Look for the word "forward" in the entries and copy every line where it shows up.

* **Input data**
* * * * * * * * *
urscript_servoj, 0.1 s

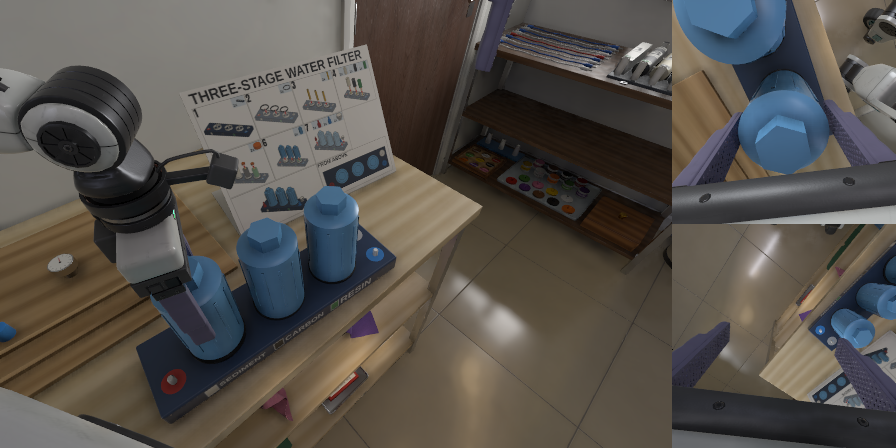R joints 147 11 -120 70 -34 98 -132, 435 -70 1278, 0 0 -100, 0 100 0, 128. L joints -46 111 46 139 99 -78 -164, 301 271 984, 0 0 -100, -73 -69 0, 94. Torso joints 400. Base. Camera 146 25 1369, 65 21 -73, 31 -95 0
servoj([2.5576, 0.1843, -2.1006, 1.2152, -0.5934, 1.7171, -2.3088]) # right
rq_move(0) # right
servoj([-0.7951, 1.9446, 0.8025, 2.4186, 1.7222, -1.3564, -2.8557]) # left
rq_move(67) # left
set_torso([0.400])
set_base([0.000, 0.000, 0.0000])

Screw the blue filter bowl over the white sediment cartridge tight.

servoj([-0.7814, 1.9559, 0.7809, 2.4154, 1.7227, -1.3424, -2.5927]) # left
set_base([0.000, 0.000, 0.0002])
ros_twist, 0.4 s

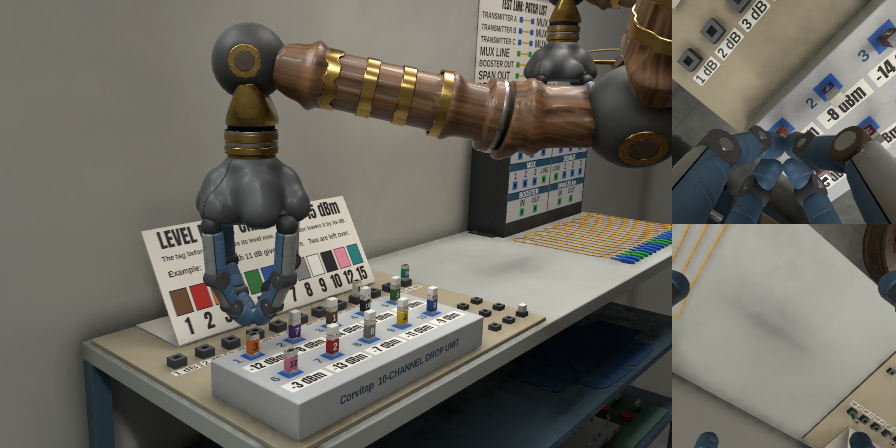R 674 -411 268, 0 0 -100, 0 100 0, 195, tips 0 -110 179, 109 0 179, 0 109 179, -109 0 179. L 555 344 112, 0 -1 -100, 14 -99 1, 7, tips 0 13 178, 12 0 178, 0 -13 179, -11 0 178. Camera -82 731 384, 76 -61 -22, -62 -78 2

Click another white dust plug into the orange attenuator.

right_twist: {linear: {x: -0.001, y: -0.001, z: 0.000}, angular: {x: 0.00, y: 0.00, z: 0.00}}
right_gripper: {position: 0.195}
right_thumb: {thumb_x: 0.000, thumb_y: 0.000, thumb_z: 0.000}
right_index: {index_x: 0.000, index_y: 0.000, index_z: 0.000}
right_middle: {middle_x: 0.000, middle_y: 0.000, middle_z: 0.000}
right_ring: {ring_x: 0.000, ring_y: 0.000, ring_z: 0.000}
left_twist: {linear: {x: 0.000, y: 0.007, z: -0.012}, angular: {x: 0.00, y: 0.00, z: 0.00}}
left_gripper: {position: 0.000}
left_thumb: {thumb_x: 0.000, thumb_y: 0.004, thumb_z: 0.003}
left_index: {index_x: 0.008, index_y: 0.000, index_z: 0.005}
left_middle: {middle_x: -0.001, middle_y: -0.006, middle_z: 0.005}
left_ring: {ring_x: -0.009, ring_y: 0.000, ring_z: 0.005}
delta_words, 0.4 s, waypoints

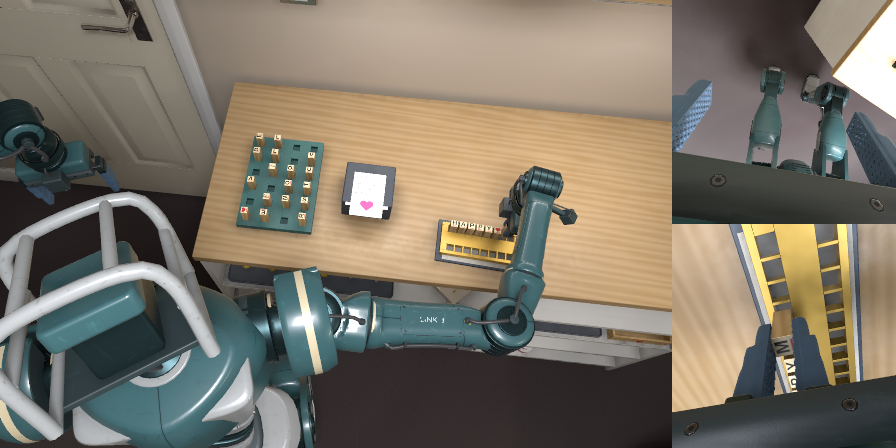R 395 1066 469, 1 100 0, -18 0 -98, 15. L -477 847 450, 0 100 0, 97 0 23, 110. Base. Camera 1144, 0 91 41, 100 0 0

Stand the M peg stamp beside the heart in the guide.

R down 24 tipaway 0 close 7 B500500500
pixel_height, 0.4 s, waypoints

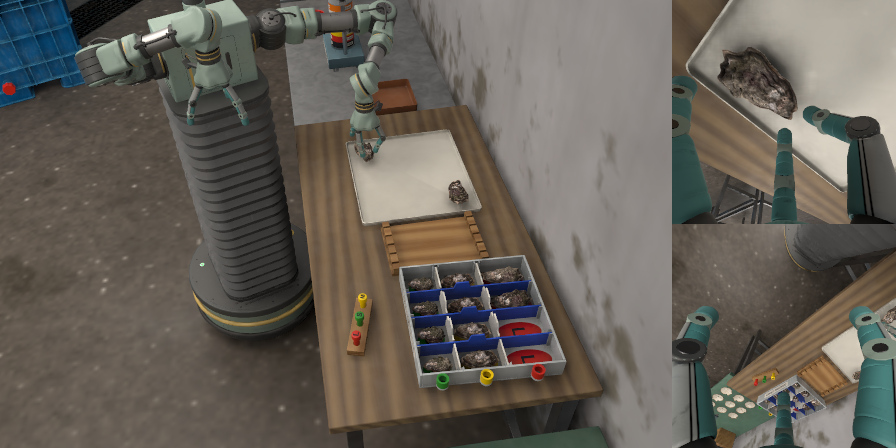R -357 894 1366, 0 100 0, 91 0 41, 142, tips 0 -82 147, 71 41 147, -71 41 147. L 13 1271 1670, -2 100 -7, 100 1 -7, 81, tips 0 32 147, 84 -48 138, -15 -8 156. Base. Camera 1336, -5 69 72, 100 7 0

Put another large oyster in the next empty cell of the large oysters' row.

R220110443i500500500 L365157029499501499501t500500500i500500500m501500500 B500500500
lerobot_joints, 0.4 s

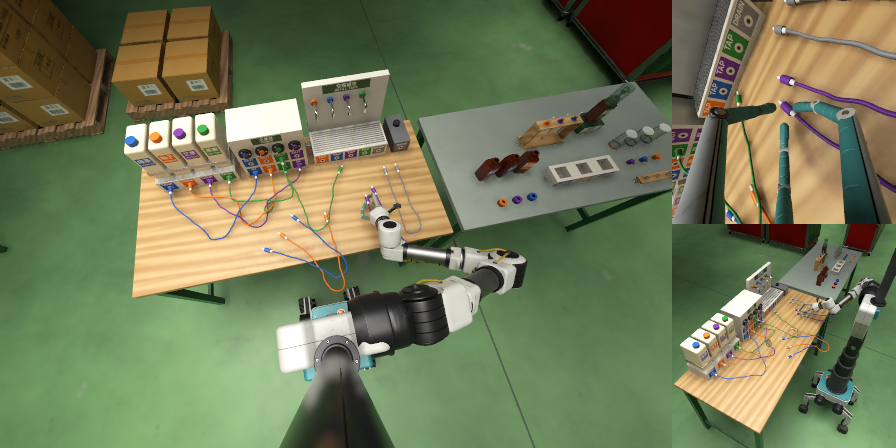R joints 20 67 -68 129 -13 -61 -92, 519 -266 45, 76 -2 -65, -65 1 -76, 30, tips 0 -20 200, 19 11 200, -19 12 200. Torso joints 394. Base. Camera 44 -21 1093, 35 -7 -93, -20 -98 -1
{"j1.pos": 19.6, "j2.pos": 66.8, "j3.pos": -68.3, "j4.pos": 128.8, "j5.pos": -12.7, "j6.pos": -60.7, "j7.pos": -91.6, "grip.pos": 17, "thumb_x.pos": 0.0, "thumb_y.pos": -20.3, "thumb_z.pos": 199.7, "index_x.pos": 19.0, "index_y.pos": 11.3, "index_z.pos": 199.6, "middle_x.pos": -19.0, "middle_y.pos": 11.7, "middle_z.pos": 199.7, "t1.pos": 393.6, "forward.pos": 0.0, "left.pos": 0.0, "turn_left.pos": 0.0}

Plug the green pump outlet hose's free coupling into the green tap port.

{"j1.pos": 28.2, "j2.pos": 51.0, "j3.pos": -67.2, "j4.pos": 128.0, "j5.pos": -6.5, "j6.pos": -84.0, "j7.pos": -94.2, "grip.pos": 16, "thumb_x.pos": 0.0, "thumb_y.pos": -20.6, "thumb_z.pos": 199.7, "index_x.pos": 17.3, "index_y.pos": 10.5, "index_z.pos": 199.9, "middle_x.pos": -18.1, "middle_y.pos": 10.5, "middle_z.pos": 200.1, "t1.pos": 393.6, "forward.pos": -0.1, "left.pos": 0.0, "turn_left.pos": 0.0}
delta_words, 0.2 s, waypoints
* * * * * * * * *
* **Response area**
{"j1.pos": 19.6, "j2.pos": 66.8, "j3.pos": -68.3, "j4.pos": 128.8, "j5.pos": -12.7, "j6.pos": -60.7, "j7.pos": -91.6, "grip.pos": 17, "thumb_x.pos": 0.0, "thumb_y.pos": -20.3, "thumb_z.pos": 199.7, "index_x.pos": 19.0, "index_y.pos": 11.3, "index_z.pos": 199.6, "middle_x.pos": -19.0, "middle_y.pos": 11.7, "middle_z.pos": 199.7, "t1.pos": 393.6, "forward.pos": 0.0, "left.pos": 0.0, "turn_left.pos": 0.0}
{"j1.pos": 28.2, "j2.pos": 51.0, "j3.pos": -67.2, "j4.pos": 128.0, "j5.pos": -6.5, "j6.pos": -84.0, "j7.pos": -94.2, "grip.pos": 16, "thumb_x.pos": 0.0, "thumb_y.pos": -20.6, "thumb_z.pos": 199.7, "index_x.pos": 17.3, "index_y.pos": 10.5, "index_z.pos": 199.9, "middle_x.pos": -18.1, "middle_y.pos": 10.5, "middle_z.pos": 200.1, "t1.pos": 393.6, "forward.pos": -0.1, "left.pos": 0.0, "turn_left.pos": 0.0}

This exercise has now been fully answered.